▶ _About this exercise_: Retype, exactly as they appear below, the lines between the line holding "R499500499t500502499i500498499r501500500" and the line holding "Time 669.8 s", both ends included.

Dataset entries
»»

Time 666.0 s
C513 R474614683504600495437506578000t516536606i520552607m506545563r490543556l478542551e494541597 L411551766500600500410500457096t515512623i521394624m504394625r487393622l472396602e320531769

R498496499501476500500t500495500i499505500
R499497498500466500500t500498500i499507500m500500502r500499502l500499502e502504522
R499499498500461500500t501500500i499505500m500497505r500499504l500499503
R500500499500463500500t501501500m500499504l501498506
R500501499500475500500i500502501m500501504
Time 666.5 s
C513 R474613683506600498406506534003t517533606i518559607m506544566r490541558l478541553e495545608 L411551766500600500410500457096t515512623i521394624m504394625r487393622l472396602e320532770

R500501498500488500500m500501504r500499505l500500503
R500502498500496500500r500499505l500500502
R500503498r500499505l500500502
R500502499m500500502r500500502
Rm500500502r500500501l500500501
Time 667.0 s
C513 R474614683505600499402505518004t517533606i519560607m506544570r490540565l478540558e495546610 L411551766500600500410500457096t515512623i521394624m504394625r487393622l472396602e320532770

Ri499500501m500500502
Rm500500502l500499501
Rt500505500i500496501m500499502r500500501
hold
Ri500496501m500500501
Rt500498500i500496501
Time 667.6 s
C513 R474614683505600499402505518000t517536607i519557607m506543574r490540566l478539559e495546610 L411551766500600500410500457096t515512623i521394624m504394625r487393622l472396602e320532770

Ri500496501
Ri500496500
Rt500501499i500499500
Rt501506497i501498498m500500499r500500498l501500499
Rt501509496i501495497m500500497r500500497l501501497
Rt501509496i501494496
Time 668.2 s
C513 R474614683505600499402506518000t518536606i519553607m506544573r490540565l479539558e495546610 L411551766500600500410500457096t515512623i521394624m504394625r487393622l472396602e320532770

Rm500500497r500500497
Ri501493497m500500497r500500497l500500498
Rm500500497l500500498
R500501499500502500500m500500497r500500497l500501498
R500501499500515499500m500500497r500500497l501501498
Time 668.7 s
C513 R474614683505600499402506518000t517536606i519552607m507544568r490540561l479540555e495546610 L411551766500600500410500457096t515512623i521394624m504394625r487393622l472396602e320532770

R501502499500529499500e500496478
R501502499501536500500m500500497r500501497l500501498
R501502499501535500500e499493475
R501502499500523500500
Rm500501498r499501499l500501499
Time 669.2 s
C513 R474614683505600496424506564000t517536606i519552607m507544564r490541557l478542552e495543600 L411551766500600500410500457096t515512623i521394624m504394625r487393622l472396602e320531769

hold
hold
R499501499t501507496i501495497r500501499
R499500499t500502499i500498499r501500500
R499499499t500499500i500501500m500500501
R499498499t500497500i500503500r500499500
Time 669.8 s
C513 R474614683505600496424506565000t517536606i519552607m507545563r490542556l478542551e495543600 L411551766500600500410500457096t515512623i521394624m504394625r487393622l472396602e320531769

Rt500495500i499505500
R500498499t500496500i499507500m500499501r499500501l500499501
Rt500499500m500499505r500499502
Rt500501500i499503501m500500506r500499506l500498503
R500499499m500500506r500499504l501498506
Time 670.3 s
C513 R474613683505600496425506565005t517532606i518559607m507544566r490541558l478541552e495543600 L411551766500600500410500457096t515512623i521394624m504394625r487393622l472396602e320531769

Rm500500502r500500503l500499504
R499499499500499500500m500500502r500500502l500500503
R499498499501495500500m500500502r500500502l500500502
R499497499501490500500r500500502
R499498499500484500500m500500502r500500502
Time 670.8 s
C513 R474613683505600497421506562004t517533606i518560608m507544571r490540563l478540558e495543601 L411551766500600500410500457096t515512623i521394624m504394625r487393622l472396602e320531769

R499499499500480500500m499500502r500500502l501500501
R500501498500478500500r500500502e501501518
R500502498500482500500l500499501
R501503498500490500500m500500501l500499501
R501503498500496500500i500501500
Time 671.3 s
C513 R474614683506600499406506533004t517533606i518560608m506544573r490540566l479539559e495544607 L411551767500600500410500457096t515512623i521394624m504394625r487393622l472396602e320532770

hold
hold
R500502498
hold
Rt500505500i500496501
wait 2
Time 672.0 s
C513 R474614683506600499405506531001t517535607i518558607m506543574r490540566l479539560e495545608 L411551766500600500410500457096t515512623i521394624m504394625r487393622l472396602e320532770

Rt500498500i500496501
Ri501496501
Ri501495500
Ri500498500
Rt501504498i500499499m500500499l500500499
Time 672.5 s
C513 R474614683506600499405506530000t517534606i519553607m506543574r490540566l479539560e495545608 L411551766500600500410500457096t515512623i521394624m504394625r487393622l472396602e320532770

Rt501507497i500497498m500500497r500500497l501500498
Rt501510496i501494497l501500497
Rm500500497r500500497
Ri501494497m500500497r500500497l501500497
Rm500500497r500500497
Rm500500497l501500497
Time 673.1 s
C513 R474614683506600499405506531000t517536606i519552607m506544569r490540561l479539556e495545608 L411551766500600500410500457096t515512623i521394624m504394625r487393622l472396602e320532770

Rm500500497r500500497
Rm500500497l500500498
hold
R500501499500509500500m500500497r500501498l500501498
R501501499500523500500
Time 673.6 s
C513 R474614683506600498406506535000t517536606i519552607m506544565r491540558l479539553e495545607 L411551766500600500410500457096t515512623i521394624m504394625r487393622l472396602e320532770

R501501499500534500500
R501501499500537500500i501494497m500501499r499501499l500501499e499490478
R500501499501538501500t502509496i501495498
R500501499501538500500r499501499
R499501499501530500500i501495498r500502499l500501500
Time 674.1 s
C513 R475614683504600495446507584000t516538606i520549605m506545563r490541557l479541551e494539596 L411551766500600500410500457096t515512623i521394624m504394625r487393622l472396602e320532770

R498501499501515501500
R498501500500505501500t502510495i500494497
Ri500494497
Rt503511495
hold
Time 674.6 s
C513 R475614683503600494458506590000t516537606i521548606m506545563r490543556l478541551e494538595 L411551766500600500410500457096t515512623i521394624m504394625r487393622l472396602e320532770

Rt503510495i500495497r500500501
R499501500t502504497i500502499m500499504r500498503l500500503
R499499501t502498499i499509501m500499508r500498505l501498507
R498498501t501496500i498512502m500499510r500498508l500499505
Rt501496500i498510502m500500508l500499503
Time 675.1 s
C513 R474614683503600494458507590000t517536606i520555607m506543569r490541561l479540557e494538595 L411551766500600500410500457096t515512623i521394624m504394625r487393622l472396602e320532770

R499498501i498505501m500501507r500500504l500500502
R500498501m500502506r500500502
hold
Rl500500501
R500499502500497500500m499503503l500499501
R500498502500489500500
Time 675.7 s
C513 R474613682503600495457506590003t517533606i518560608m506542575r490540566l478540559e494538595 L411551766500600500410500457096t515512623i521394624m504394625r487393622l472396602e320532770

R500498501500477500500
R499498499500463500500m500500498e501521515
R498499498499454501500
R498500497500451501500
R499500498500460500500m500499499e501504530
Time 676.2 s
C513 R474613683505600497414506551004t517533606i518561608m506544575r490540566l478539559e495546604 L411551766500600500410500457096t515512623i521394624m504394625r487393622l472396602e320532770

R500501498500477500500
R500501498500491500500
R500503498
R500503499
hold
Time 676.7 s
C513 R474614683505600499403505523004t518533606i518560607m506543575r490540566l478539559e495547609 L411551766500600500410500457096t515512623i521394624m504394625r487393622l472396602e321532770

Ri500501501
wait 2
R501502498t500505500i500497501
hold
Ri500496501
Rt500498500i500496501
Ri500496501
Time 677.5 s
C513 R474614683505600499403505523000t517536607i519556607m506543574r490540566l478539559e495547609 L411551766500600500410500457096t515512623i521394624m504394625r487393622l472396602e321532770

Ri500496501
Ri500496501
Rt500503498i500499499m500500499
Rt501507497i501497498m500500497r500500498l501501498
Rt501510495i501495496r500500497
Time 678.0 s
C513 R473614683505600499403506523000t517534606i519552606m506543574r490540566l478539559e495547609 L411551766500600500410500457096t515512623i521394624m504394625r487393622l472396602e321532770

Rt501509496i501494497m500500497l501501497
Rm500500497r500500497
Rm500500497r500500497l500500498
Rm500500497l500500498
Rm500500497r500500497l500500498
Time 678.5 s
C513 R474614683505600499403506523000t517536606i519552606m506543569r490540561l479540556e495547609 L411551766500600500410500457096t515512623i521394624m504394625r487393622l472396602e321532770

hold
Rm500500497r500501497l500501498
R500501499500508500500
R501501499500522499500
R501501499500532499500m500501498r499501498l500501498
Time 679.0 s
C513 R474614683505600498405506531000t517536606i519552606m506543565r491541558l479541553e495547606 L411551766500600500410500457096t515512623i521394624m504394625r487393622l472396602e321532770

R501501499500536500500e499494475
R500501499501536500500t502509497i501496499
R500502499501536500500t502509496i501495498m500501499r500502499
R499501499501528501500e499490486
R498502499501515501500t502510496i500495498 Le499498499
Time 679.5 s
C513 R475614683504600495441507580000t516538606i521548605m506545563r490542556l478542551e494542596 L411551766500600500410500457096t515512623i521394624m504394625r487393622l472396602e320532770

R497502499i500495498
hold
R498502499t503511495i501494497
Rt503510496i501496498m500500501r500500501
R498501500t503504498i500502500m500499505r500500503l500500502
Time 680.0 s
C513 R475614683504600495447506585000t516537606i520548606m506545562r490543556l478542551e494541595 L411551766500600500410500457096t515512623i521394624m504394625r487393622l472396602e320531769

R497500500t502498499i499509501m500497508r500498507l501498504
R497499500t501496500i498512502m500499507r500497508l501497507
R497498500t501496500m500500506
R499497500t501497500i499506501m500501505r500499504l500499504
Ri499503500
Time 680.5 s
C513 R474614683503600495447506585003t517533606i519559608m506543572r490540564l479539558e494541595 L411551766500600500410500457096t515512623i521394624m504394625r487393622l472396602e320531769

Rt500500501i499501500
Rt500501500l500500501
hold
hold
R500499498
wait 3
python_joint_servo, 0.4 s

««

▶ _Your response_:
R499500499t500502499i500498499r501500500
R499499499t500499500i500501500m500500501
R499498499t500497500i500503500r500499500
Time 669.8 s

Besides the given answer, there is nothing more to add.